Prove that $(\hat A \hat B + \hat B \hat A )$ is self-adjoint if $\hat A$ and $\hat B$ are self-adjoint

Question

I'm not clear why, in case $\hat A$ and $\hat B$ are self-adjoint, then $(\hat A \hat B + \hat B \hat A )$ is also self-adjoint.

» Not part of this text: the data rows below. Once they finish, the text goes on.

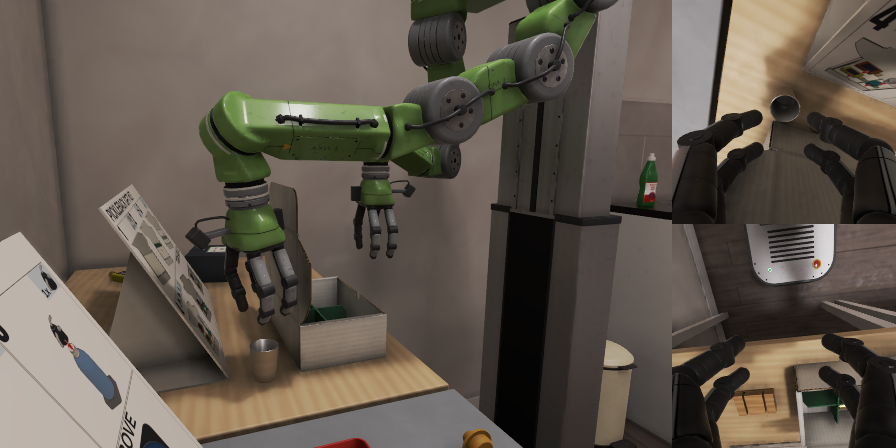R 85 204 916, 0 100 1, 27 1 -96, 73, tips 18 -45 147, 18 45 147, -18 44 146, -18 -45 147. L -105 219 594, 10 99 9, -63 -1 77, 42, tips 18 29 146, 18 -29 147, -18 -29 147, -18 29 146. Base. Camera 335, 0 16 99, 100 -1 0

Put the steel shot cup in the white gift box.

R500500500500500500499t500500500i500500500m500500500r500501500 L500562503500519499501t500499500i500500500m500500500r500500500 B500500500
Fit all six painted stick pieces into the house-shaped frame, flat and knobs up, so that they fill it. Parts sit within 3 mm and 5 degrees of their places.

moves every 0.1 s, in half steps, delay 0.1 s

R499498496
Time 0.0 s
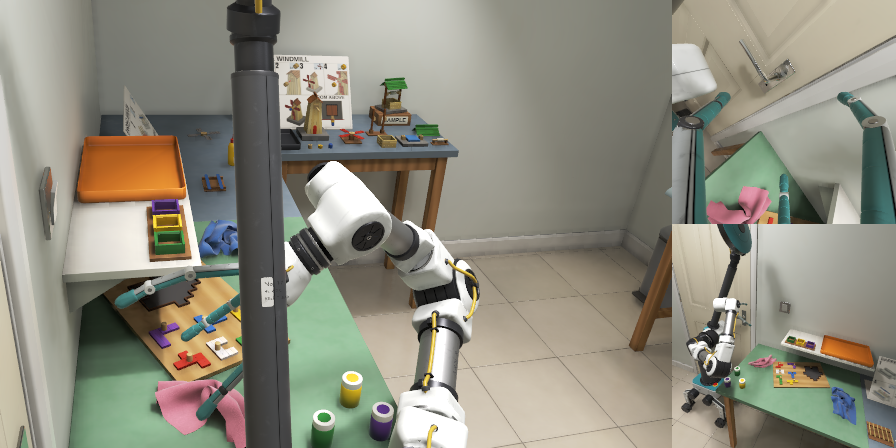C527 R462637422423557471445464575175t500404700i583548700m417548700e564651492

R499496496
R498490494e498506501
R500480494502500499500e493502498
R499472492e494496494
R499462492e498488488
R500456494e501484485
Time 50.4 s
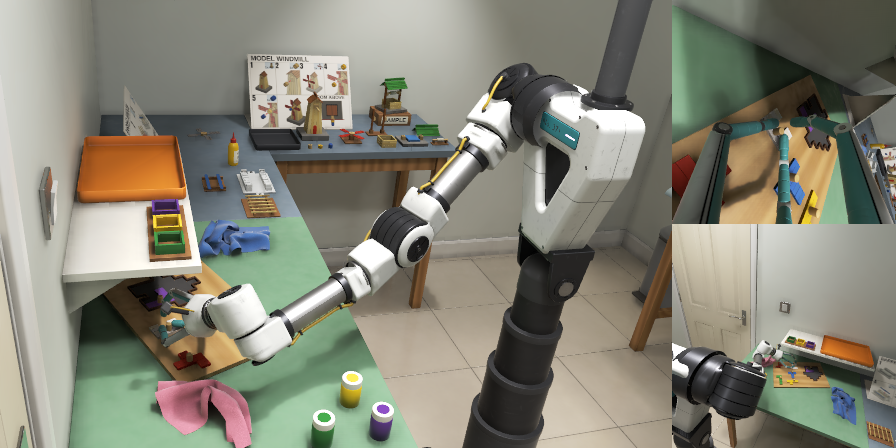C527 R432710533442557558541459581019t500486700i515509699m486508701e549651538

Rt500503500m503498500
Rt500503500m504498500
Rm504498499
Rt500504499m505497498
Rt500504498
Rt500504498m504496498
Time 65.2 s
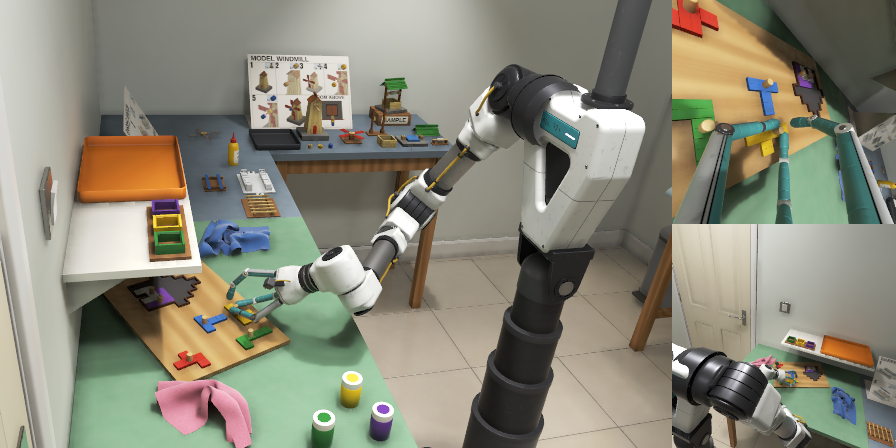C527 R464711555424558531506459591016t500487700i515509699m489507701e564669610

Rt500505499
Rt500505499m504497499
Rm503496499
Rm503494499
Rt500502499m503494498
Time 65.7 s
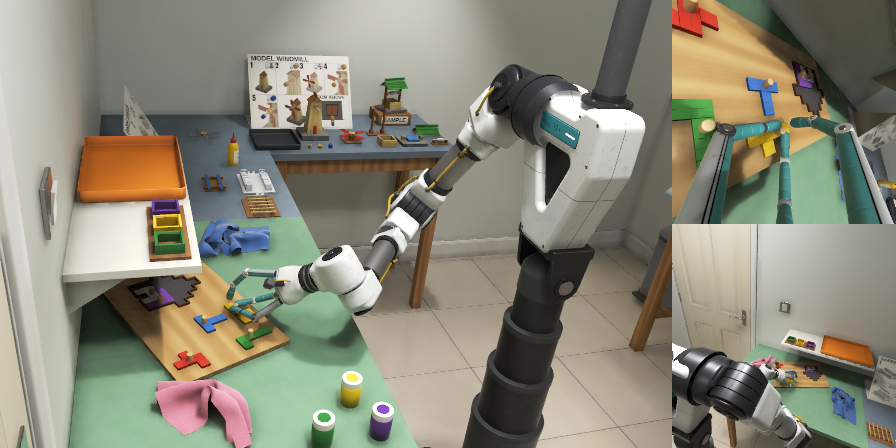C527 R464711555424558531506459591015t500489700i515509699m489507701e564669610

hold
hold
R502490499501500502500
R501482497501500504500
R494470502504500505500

In order to show that $(\hat A \hat B + \hat B \hat A )=(\hat A \hat B + \hat B \hat A )^\dagger$, I have seen that the property $(\hat a \hat b)^\dagger=\hat b^\dagger \hat a^\dagger$ is applied, so $(\hat A \hat B + \hat B \hat A )^\dagger=\hat B^\dagger \hat A^\dagger + \hat A^\dagger \hat B^\dagger$. However, I don't get with this last is equal to $\hat A \hat B + \hat B \hat A $. Could someone give me a hint?

Answer 1

$$\begin{align} \left( \hat A\hat B+\hat B\hat A\right)^\dagger &=\left(\hat A\hat B\right)^\dagger+\left( \hat B\hat A\right)^\dagger \tag{1 }\\ \tag{2} &= \hat B^\dagger\hat A^\dagger+\hat A^\dagger\hat B^\dagger \\ \tag{3} &= \hat A^\dagger\hat B^\dagger+ \hat B^\dagger\hat A^\dagger \\ \tag{4 }&= \hat A\hat B + \hat B\hat A.\end{align}$$

1. Distribute the Hermitian conjugate between terms.

2. $(\hat X\hat Y)^\dagger = \hat Y^\dagger \hat X^\dagger$ as you have correctly said.

3. Matrix addition is commutative.

4. $\hat A^\dagger=\hat A$ and $\hat B^\dagger =\hat B$ as they are both self-adjoint.